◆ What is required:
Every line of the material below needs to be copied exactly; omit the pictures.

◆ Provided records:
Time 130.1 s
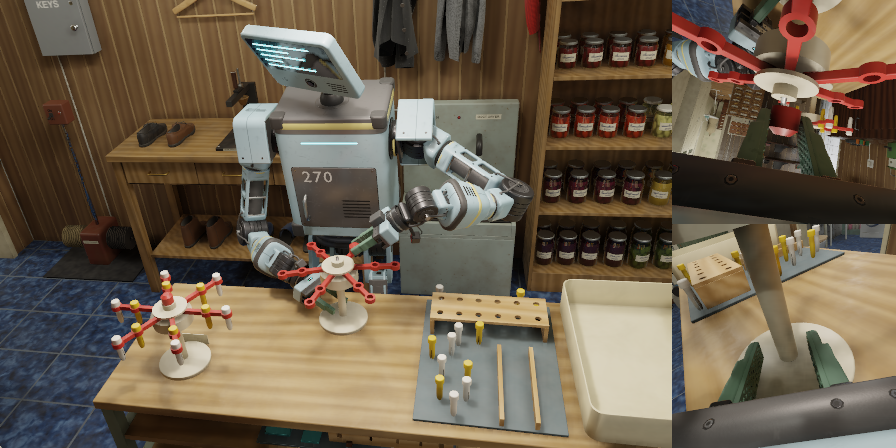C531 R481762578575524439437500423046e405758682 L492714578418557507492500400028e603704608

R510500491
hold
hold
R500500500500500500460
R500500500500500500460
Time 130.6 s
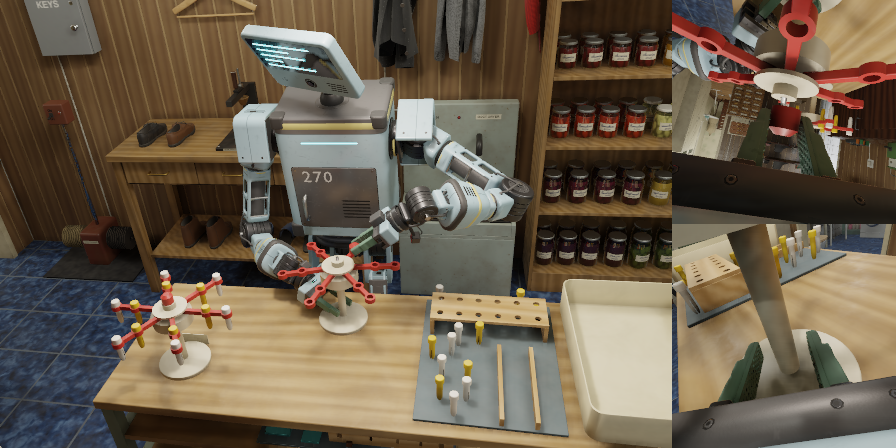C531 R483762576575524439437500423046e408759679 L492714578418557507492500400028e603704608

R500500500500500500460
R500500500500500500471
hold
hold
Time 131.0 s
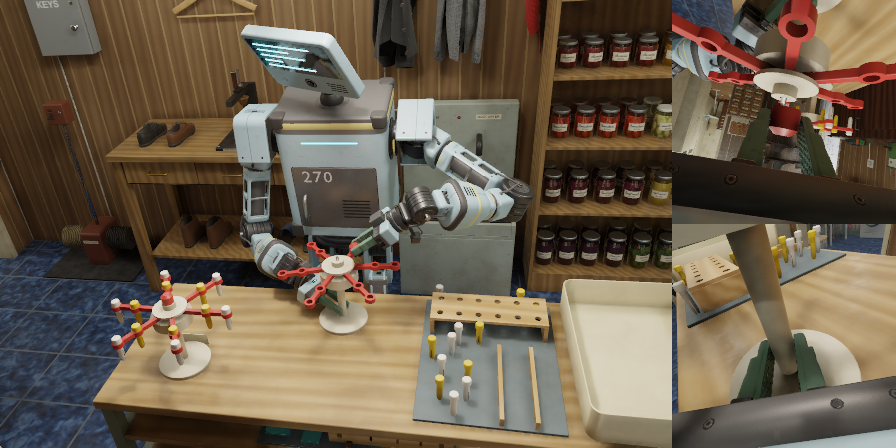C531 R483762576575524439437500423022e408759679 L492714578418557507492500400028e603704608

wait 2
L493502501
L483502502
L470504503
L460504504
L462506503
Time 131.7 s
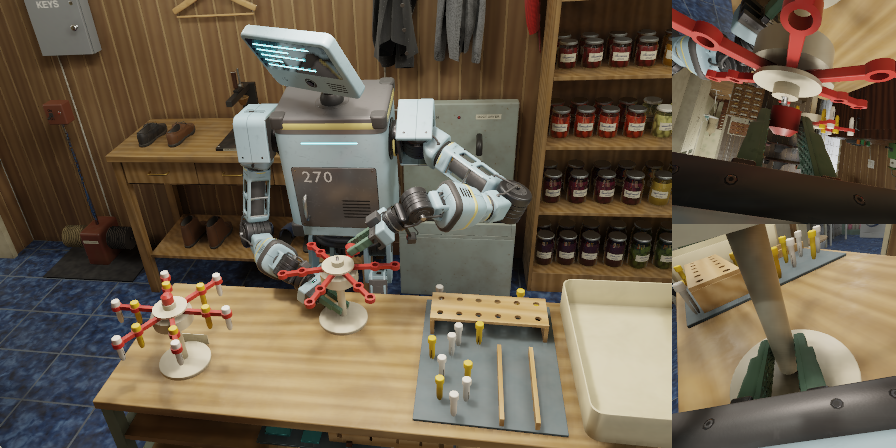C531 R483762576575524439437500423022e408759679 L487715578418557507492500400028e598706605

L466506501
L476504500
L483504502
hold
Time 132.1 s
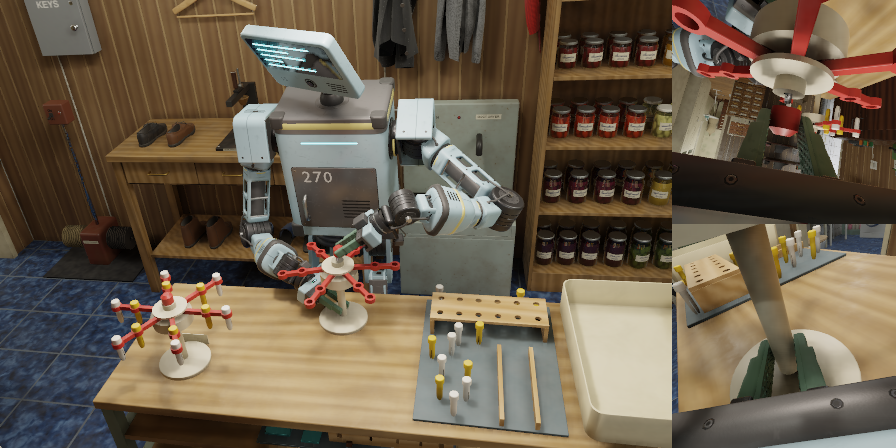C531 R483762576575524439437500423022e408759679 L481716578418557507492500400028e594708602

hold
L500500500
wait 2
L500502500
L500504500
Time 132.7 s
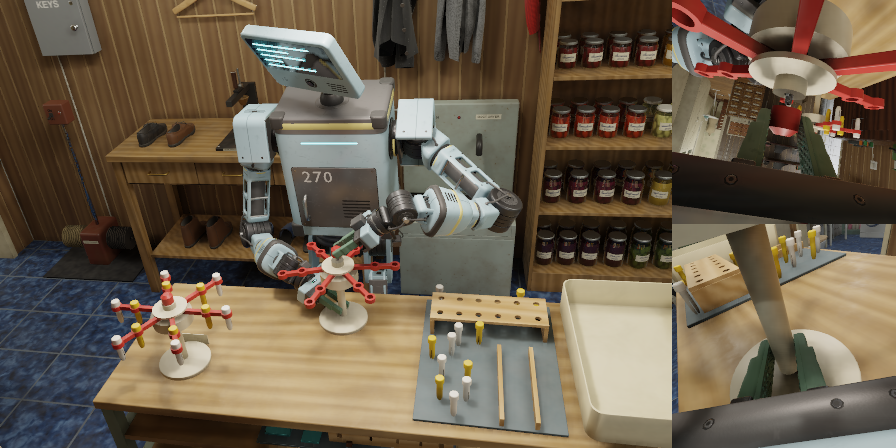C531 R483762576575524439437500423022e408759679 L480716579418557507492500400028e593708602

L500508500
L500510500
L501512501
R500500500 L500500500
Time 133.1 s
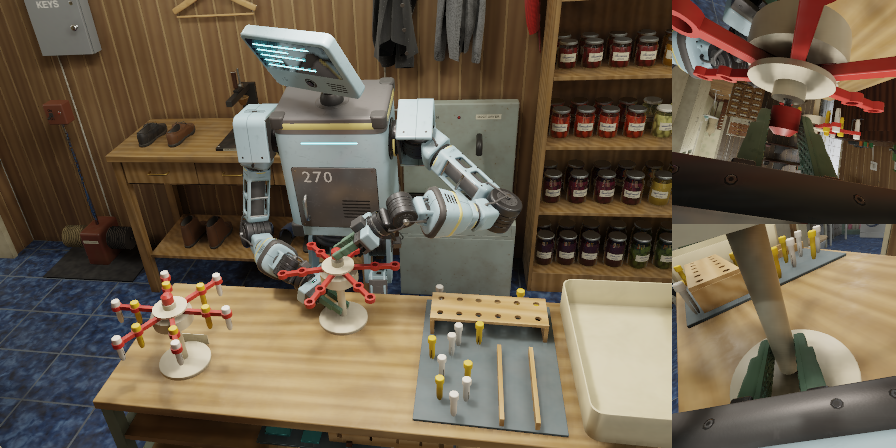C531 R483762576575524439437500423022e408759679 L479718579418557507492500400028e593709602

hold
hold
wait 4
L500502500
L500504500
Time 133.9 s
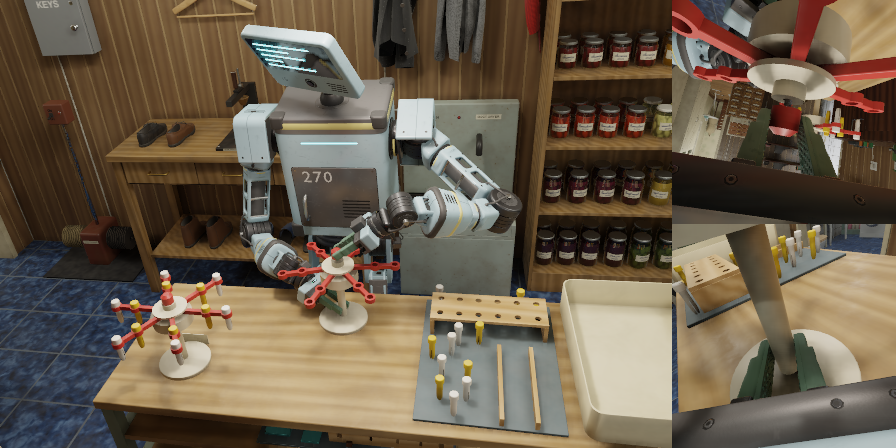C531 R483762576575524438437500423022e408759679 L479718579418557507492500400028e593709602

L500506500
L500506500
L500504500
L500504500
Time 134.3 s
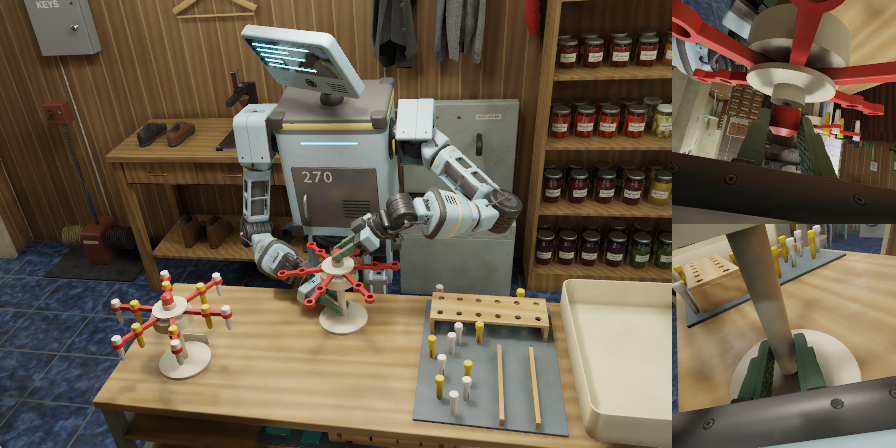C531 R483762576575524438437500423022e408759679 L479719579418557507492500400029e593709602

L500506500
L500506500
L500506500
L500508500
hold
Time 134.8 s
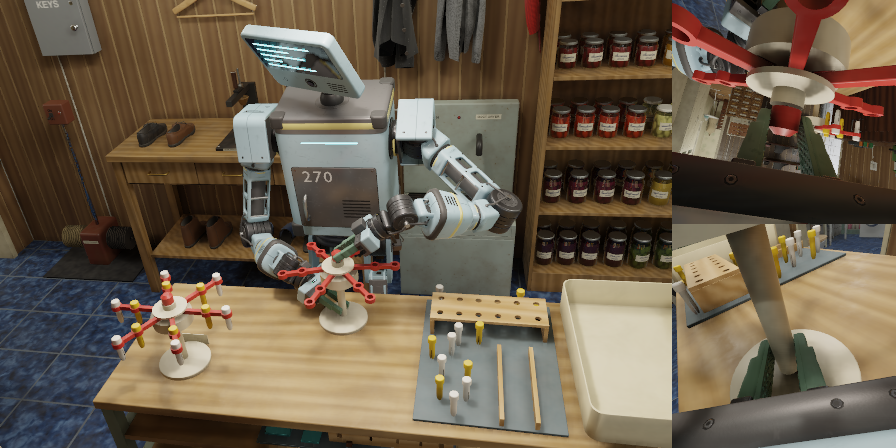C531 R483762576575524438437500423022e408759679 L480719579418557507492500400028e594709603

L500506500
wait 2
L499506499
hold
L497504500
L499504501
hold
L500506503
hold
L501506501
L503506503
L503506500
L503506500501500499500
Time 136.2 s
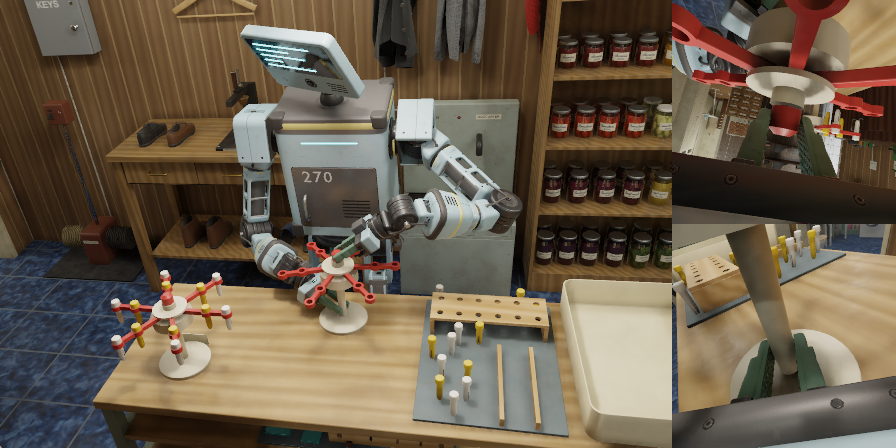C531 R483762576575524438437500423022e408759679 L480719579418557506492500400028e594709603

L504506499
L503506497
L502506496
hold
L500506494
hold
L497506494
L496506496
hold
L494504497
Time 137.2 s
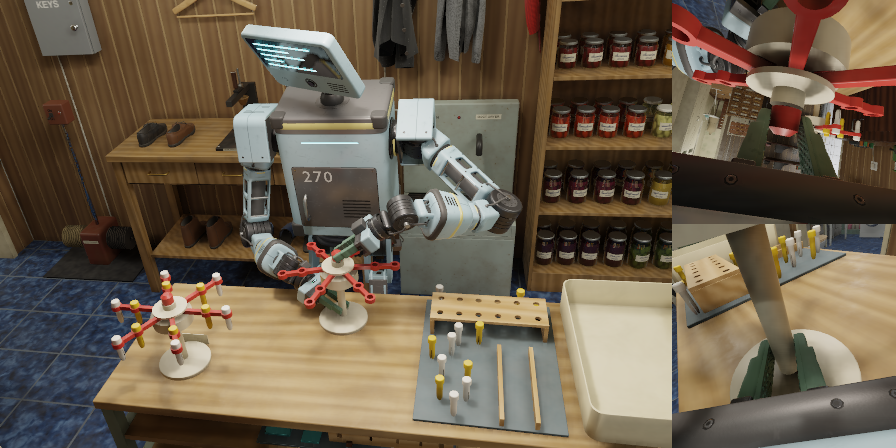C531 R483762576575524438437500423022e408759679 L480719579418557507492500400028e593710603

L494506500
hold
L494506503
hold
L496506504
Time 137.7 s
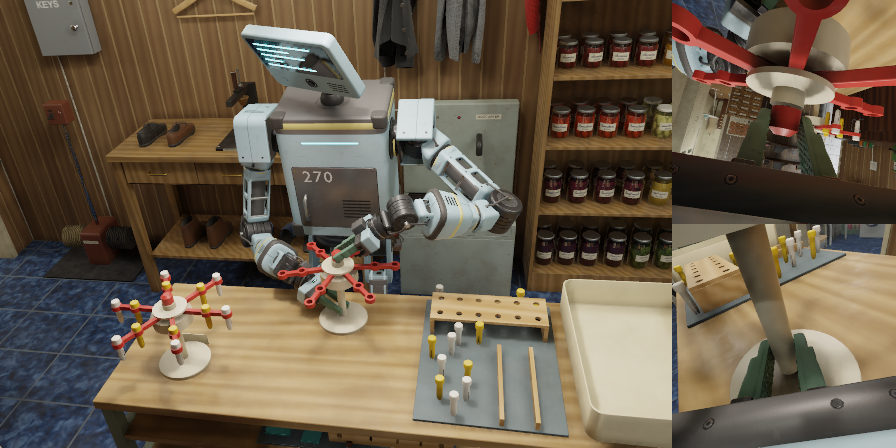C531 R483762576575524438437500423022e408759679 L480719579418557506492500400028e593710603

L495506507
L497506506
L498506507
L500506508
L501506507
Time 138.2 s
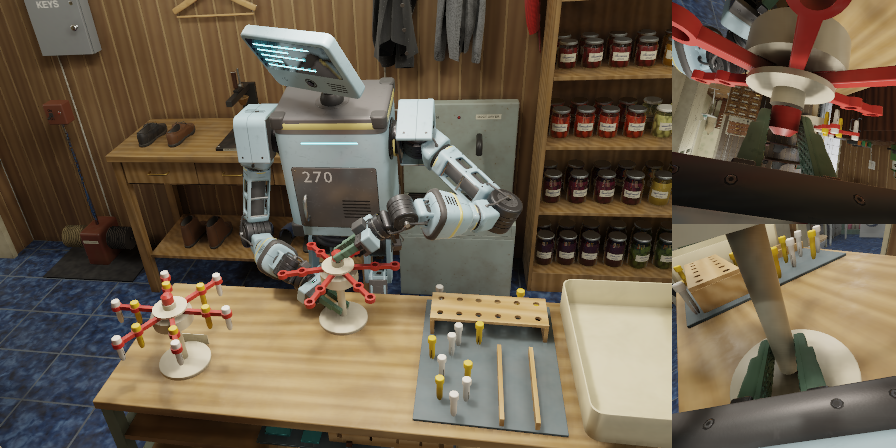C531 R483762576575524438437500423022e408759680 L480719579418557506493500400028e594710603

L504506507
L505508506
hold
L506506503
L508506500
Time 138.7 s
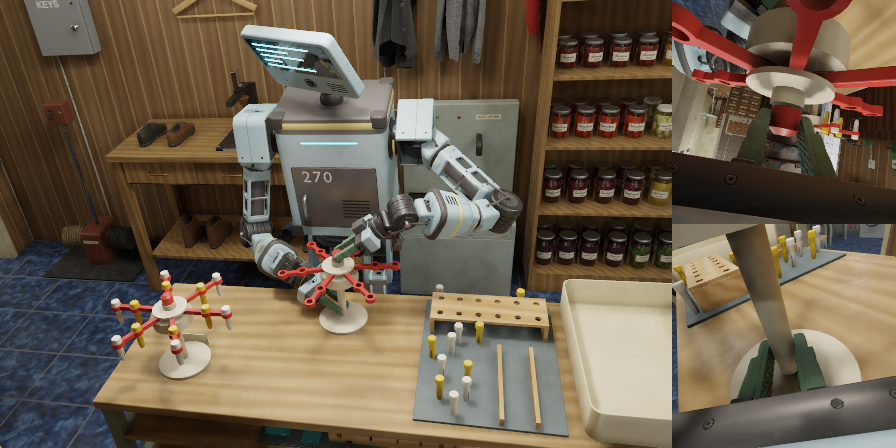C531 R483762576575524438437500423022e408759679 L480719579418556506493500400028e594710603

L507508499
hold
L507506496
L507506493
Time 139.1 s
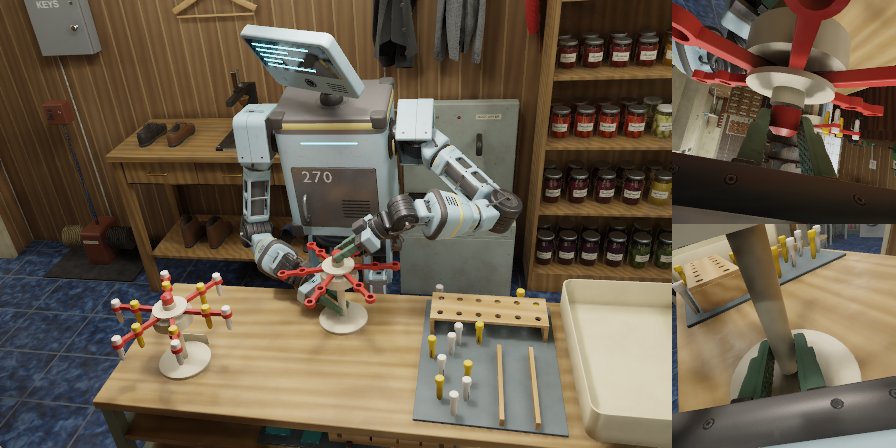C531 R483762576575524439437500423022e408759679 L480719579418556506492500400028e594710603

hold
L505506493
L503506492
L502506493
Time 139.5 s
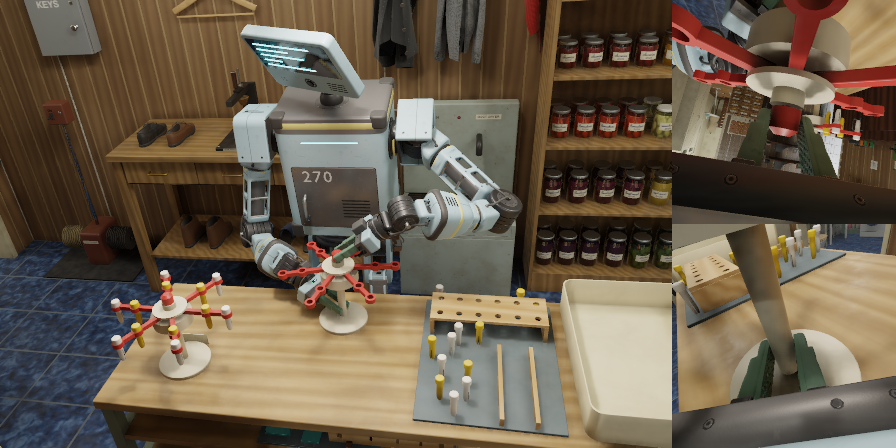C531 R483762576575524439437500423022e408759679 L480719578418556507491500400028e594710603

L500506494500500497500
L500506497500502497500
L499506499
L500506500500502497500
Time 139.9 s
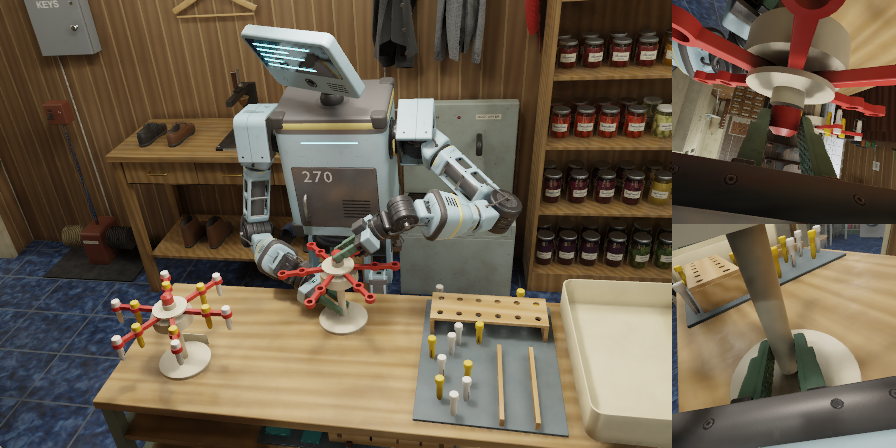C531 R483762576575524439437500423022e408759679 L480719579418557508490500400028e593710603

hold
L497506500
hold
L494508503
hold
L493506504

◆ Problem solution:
Time 130.1 s
C531 R481762578575524439437500423046e405758682 L492714578418557507492500400028e603704608

R510500491
hold
hold
R500500500500500500460
R500500500500500500460
Time 130.6 s
C531 R483762576575524439437500423046e408759679 L492714578418557507492500400028e603704608

R500500500500500500460
R500500500500500500471
hold
hold
Time 131.0 s
C531 R483762576575524439437500423022e408759679 L492714578418557507492500400028e603704608

wait 2
L493502501
L483502502
L470504503
L460504504
L462506503
Time 131.7 s
C531 R483762576575524439437500423022e408759679 L487715578418557507492500400028e598706605

L466506501
L476504500
L483504502
hold
Time 132.1 s
C531 R483762576575524439437500423022e408759679 L481716578418557507492500400028e594708602

hold
L500500500
wait 2
L500502500
L500504500
Time 132.7 s
C531 R483762576575524439437500423022e408759679 L480716579418557507492500400028e593708602

L500508500
L500510500
L501512501
R500500500 L500500500
Time 133.1 s
C531 R483762576575524439437500423022e408759679 L479718579418557507492500400028e593709602

hold
hold
wait 4
L500502500
L500504500
Time 133.9 s
C531 R483762576575524438437500423022e408759679 L479718579418557507492500400028e593709602

L500506500
L500506500
L500504500
L500504500
Time 134.3 s
C531 R483762576575524438437500423022e408759679 L479719579418557507492500400029e593709602

L500506500
L500506500
L500506500
L500508500
hold
Time 134.8 s
C531 R483762576575524438437500423022e408759679 L480719579418557507492500400028e594709603

L500506500
wait 2
L499506499
hold
L497504500
L499504501
hold
L500506503
hold
L501506501
L503506503
L503506500
L503506500501500499500
Time 136.2 s
C531 R483762576575524438437500423022e408759679 L480719579418557506492500400028e594709603

L504506499
L503506497
L502506496
hold
L500506494
hold
L497506494
L496506496
hold
L494504497
Time 137.2 s
C531 R483762576575524438437500423022e408759679 L480719579418557507492500400028e593710603

L494506500
hold
L494506503
hold
L496506504
Time 137.7 s
C531 R483762576575524438437500423022e408759679 L480719579418557506492500400028e593710603

L495506507
L497506506
L498506507
L500506508
L501506507
Time 138.2 s
C531 R483762576575524438437500423022e408759680 L480719579418557506493500400028e594710603

L504506507
L505508506
hold
L506506503
L508506500
Time 138.7 s
C531 R483762576575524438437500423022e408759679 L480719579418556506493500400028e594710603

L507508499
hold
L507506496
L507506493
Time 139.1 s
C531 R483762576575524439437500423022e408759679 L480719579418556506492500400028e594710603

hold
L505506493
L503506492
L502506493
Time 139.5 s
C531 R483762576575524439437500423022e408759679 L480719578418556507491500400028e594710603

L500506494500500497500
L500506497500502497500
L499506499
L500506500500502497500
Time 139.9 s
C531 R483762576575524439437500423022e408759679 L480719579418557508490500400028e593710603

hold
L497506500
hold
L494508503
hold
L493506504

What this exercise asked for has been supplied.